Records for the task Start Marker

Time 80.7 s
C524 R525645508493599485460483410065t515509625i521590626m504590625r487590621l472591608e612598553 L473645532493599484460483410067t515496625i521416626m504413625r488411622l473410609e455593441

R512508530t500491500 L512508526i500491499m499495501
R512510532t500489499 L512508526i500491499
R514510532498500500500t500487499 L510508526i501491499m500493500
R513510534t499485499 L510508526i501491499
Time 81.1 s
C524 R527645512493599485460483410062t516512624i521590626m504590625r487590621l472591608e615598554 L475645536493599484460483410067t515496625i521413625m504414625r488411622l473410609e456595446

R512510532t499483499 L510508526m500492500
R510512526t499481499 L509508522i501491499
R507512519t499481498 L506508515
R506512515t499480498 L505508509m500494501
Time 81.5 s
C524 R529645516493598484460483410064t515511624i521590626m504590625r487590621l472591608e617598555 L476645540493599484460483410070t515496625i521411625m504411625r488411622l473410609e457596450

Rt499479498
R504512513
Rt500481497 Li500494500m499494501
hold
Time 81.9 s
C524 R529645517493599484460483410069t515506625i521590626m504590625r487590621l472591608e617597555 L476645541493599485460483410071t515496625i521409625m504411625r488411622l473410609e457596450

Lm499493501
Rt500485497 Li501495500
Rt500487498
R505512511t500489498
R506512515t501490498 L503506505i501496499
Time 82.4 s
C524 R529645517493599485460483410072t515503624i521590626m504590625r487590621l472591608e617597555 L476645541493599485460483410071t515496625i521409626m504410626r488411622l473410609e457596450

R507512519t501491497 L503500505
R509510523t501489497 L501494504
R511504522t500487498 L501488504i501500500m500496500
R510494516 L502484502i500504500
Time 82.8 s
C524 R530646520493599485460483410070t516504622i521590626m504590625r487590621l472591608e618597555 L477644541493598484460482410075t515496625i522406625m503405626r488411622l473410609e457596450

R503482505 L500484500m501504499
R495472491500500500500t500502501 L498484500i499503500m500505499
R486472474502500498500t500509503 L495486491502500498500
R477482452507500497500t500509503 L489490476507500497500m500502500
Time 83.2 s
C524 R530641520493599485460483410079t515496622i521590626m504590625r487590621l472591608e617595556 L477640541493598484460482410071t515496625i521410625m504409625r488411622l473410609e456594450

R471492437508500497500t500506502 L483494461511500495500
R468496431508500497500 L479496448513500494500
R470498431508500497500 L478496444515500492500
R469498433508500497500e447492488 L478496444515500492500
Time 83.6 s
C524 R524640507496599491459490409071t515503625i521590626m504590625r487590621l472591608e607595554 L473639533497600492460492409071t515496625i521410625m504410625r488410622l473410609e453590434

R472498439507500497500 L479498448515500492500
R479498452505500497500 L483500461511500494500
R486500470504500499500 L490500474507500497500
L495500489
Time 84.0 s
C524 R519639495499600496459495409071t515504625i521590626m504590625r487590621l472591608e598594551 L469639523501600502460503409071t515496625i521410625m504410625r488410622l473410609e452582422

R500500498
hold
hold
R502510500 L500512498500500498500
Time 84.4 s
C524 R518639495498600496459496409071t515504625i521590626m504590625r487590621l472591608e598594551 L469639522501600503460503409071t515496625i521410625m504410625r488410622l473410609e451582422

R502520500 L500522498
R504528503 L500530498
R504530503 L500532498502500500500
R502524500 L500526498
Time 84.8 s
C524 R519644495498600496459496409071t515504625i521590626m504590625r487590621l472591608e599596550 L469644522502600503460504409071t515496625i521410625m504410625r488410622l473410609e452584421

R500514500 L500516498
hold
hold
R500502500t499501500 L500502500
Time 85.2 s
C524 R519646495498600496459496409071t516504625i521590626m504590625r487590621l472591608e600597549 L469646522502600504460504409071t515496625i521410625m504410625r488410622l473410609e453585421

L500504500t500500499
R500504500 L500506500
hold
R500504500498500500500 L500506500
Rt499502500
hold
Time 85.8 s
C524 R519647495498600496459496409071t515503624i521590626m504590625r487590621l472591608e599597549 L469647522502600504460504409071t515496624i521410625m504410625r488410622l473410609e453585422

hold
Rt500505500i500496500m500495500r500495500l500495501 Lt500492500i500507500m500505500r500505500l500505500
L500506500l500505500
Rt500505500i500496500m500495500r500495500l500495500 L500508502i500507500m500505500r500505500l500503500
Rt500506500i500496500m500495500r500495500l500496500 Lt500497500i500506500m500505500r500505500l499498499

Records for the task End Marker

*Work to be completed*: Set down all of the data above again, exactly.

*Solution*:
Time 80.7 s
C524 R525645508493599485460483410065t515509625i521590626m504590625r487590621l472591608e612598553 L473645532493599484460483410067t515496625i521416626m504413625r488411622l473410609e455593441

R512508530t500491500 L512508526i500491499m499495501
R512510532t500489499 L512508526i500491499
R514510532498500500500t500487499 L510508526i501491499m500493500
R513510534t499485499 L510508526i501491499
Time 81.1 s
C524 R527645512493599485460483410062t516512624i521590626m504590625r487590621l472591608e615598554 L475645536493599484460483410067t515496625i521413625m504414625r488411622l473410609e456595446

R512510532t499483499 L510508526m500492500
R510512526t499481499 L509508522i501491499
R507512519t499481498 L506508515
R506512515t499480498 L505508509m500494501
Time 81.5 s
C524 R529645516493598484460483410064t515511624i521590626m504590625r487590621l472591608e617598555 L476645540493599484460483410070t515496625i521411625m504411625r488411622l473410609e457596450

Rt499479498
R504512513
Rt500481497 Li500494500m499494501
hold
Time 81.9 s
C524 R529645517493599484460483410069t515506625i521590626m504590625r487590621l472591608e617597555 L476645541493599485460483410071t515496625i521409625m504411625r488411622l473410609e457596450

Lm499493501
Rt500485497 Li501495500
Rt500487498
R505512511t500489498
R506512515t501490498 L503506505i501496499
Time 82.4 s
C524 R529645517493599485460483410072t515503624i521590626m504590625r487590621l472591608e617597555 L476645541493599485460483410071t515496625i521409626m504410626r488411622l473410609e457596450

R507512519t501491497 L503500505
R509510523t501489497 L501494504
R511504522t500487498 L501488504i501500500m500496500
R510494516 L502484502i500504500
Time 82.8 s
C524 R530646520493599485460483410070t516504622i521590626m504590625r487590621l472591608e618597555 L477644541493598484460482410075t515496625i522406625m503405626r488411622l473410609e457596450

R503482505 L500484500m501504499
R495472491500500500500t500502501 L498484500i499503500m500505499
R486472474502500498500t500509503 L495486491502500498500
R477482452507500497500t500509503 L489490476507500497500m500502500
Time 83.2 s
C524 R530641520493599485460483410079t515496622i521590626m504590625r487590621l472591608e617595556 L477640541493598484460482410071t515496625i521410625m504409625r488411622l473410609e456594450

R471492437508500497500t500506502 L483494461511500495500
R468496431508500497500 L479496448513500494500
R470498431508500497500 L478496444515500492500
R469498433508500497500e447492488 L478496444515500492500
Time 83.6 s
C524 R524640507496599491459490409071t515503625i521590626m504590625r487590621l472591608e607595554 L473639533497600492460492409071t515496625i521410625m504410625r488410622l473410609e453590434

R472498439507500497500 L479498448515500492500
R479498452505500497500 L483500461511500494500
R486500470504500499500 L490500474507500497500
L495500489
Time 84.0 s
C524 R519639495499600496459495409071t515504625i521590626m504590625r487590621l472591608e598594551 L469639523501600502460503409071t515496625i521410625m504410625r488410622l473410609e452582422

R500500498
hold
hold
R502510500 L500512498500500498500
Time 84.4 s
C524 R518639495498600496459496409071t515504625i521590626m504590625r487590621l472591608e598594551 L469639522501600503460503409071t515496625i521410625m504410625r488410622l473410609e451582422

R502520500 L500522498
R504528503 L500530498
R504530503 L500532498502500500500
R502524500 L500526498
Time 84.8 s
C524 R519644495498600496459496409071t515504625i521590626m504590625r487590621l472591608e599596550 L469644522502600503460504409071t515496625i521410625m504410625r488410622l473410609e452584421

R500514500 L500516498
hold
hold
R500502500t499501500 L500502500
Time 85.2 s
C524 R519646495498600496459496409071t516504625i521590626m504590625r487590621l472591608e600597549 L469646522502600504460504409071t515496625i521410625m504410625r488410622l473410609e453585421

L500504500t500500499
R500504500 L500506500
hold
R500504500498500500500 L500506500
Rt499502500
hold
Time 85.8 s
C524 R519647495498600496459496409071t515503624i521590626m504590625r487590621l472591608e599597549 L469647522502600504460504409071t515496624i521410625m504410625r488410622l473410609e453585422

hold
Rt500505500i500496500m500495500r500495500l500495501 Lt500492500i500507500m500505500r500505500l500505500
L500506500l500505500
Rt500505500i500496500m500495500r500495500l500495500 L500508502i500507500m500505500r500505500l500503500
Rt500506500i500496500m500495500r500495500l500496500 Lt500497500i500506500m500505500r500505500l499498499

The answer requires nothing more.